Tahun ini, Geo for Good Summit kembali digelar di New York City. Selama empat hari, ratusan praktisi, peneliti, akademisi, aktivis, profesional, jurnalis, dan komunitas dari berbagai negara berkumpul untuk berbagi cerita, ide, dan inovasi terbaru di dunia geospasial. Suasananya jauh dari sekadar konferensi teknologi biasa—lebih seperti ruang belajar bersama, tempat data, pengalaman lapangan, dan semangat kolaborasi saling bertemu.
Bayangkan suasananya: di satu ruangan ada tim peneliti yang mempresentasikan model deteksi banjir dan kebakaran hutan, sementara di ruangan lain ada organisasi masyarakat sipil yang berbagi cerita tentang pemantauan hutan bersama komunitas lokal. Perpaduan antara sains dan pengalaman nyata membuat acara ini terasa hidup dan relevan.
Salah satu sorotan utama tahun ini adalah peluncuran fitur baru dari Google Earth dan Google Earth Engine. Yang paling menarik tentu saja Satellite Embedding—teknologi berbasis AI yang bisa “membaca” citra satelit dengan lebih cepat dan akurat untuk klasifikasi, deteksi perubahan, hingga eksplorasi spasial. Bagi peneliti maupun komunitas, ini berpotensi menjadi game-changer: analisis lebih singkat, hasil lebih tajam.

Selain itu, Earth Engine juga hadir dengan pembaruan besar: integrasi machine learning yang lebih sederhana, akses ke data resolusi tinggi yang lebih beragam, serta koneksi mulus dengan ekosistem cloud. Semua ini membuat proyek geospasial bisa dikerjakan bersama lintas tim dan lokasi dengan lebih mudah—mulai dari pemetaan keanekaragaman hayati hingga perencanaan adaptasi perubahan iklim.
Bagi Forest Watch Indonesia (FWI), salah satu momen penting adalah keterlibatan dalam panel diskusi Beyond the Basemap: Empowering Users in a Geospatial World. Panel ini menyoroti hal yang sering terlewat: bahwa dampak sesungguhnya dari geospasial ada pada orang-orang yang menggunakannya. Mulai dari bagaimana komunitas dilibatkan, hingga bagaimana wawasan lokal bisa membentuk data dan alat yang kita gunakan.

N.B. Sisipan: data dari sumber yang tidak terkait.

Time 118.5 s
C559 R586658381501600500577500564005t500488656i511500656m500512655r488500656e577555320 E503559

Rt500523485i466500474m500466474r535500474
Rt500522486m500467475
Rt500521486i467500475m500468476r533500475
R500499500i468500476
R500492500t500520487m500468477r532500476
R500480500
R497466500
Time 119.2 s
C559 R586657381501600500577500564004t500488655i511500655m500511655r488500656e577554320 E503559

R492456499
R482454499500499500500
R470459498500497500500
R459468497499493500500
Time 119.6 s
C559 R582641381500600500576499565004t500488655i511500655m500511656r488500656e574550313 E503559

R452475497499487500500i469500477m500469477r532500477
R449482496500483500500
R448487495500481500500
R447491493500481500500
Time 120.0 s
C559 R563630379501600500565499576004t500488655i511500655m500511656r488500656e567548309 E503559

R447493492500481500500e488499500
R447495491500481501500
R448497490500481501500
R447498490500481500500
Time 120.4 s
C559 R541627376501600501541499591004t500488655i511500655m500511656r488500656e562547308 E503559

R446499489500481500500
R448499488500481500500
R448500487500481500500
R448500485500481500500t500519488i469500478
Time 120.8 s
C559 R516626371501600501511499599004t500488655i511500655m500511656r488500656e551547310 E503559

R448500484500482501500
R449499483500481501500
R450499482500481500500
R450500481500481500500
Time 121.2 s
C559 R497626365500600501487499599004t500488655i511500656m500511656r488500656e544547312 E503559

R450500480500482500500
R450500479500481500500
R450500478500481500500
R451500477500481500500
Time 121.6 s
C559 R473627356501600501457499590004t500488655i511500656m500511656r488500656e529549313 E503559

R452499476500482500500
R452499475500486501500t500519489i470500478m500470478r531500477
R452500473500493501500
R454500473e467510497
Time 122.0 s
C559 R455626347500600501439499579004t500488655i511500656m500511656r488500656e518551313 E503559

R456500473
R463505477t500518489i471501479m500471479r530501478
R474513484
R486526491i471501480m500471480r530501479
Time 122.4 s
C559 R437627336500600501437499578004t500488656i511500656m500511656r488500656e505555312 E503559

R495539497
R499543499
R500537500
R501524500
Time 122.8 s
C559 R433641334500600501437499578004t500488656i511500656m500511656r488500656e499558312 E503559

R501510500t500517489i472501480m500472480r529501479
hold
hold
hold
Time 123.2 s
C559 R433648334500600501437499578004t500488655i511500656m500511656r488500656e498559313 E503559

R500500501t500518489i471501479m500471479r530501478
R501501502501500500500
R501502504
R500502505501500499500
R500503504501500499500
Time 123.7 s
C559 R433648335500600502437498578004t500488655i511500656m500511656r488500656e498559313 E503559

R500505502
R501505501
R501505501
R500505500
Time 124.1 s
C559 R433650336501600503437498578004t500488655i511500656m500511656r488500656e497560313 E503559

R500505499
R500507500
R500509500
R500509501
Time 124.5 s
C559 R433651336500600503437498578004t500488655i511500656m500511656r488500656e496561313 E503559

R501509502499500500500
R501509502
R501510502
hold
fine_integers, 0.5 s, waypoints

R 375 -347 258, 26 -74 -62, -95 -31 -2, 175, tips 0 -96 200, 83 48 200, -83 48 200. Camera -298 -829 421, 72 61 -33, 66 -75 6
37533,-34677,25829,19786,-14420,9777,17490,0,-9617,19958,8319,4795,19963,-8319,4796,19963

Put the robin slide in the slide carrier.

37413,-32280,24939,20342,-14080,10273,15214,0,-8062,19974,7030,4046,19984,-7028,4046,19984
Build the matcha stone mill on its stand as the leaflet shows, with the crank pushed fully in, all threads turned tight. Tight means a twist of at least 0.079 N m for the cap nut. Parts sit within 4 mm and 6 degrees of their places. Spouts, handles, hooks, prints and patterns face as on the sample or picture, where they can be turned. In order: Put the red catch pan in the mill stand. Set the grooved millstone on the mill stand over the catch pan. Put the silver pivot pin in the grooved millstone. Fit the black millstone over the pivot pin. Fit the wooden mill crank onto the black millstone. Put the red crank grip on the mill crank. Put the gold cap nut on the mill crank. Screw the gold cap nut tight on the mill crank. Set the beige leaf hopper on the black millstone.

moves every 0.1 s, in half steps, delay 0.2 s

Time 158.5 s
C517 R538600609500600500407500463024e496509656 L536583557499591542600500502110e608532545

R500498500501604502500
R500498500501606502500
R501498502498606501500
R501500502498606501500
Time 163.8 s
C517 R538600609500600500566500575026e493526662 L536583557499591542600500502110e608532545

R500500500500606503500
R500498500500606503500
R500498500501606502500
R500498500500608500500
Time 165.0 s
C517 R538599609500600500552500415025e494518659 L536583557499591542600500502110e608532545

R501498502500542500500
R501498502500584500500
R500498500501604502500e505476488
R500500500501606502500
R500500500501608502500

Dalam sesi ini, FWI berbagi pengalaman dari Kepulauan Aru. Masyarakat adat di sana memadukan analisis satelit dengan pengetahuan lokal untuk memantau hutan, memetakan wilayah adat, mengungkap praktik illegal logging, dan mendorong penegakan hukum. Pengalaman ini menunjukkan bahwa teknologi canggih sekalipun akan lebih kuat bila bisa dipahami dan digunakan langsung oleh komunitas di tingkat tapak.
Hari terakhir summit ditutup dengan jam session—diskusi kelompok kecil yang santai namun penuh ide. Salah satu topik menarik adalah bagaimana Satellite Embedding dapat dimanfaatkan untuk mengidentifikasi kawasan konservasi, mendukung inisiatif global 30 by 30, yaitu
melindungi 30% daratan dan lautan dunia pada 2030. Diskusi ini menjadi pengingat bahwa inovasi teknologi sebaiknya selalu diarahkan untuk menjawab tantangan nyata, dari konservasi hingga keadilan lingkungan.
Bagi FWI, kesempatan hadir di forum ini penting bukan hanya untuk berbagi pengalaman dari Indonesia, tetapi juga untuk belajar dari berbagai inisiatif lain di seluruh dunia. Dari sesi resmi hingga obrolan di sela acara, semakin terasa jelas bahwa teknologi geospasial selalu menemukan makna sejatinya ketika dipadukan dengan cerita manusia.